Too many U.S. children and teens are not getting their full roster of vaccinations, says H. Cody Meissner, MD, director of pediatric infectious disease at Tufts Medical Center and a professor of pediatrics at Tufts University School of Medicine. Lack of information, socio-demographic disparities, and mistrust in science may all be reasons.

The HPV (human papillomavirus) vaccine is one example of this. “HPV vaccination rates have gone up a few percentage points this past year but are still discouragingly low,” Meissner says. “There are about 31,000 cases of HPV-associated cancers in men and women each year in the U.S. The current HPV vaccine protects against 90% of those infections.”

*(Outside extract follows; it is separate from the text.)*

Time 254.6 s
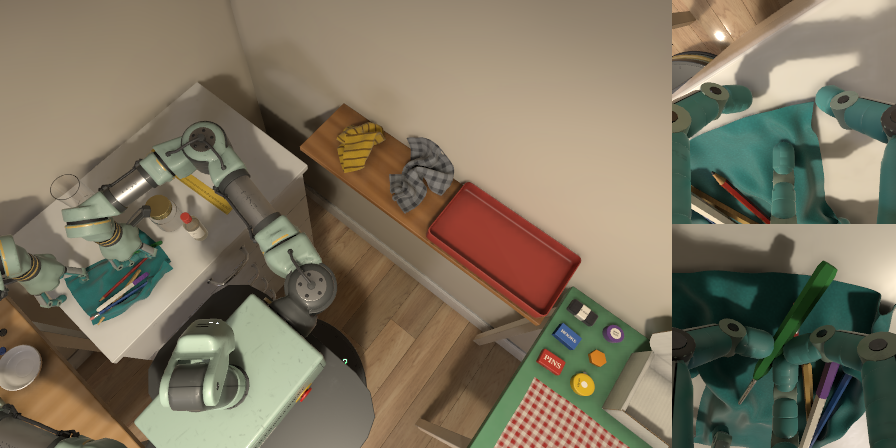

Meissner reminds parents the HPV vaccine is a series of three inoculations, but “if the first dose is given before the 15th birthday, a teenager only needs two doses,” he says. “If the first dose is given after the 15th birthday, three doses are needed.”

The CDC says that in 2017, only 48.6% of all U.S. adolescents were up to date on the HPV vaccine series, compared with 43.4% in 2016. A continuing trend is how the first HPV dose remains lower among teens living in nonmetropolitan areas, at 59.3%, compared with teens living in cities, at 70.1%.

Meissner is also concerned about parents skipping the MMR (measles, mumps, rubella) vaccine. “We’re seeing clusters of measles in pockets of the country where people are not vaccinating their children,” he says. “It’s disturbing and unfortunate, because we’d beaten measles. Now, it’s coming back. People don’t understand that the measles virus is still around. It will find people who are susceptible, and measles can kill. The CDC reports that in the first two months of 2019, we’ve already had as many measles cases as we did in all of 2018. Rates are definitely going up.”

The flu is another concern. Only half of all Americans, and about only one-third of adolescents, get an annual flu shot. Several flu strains may circulate among the population each flu season, and these strains often change from year to year.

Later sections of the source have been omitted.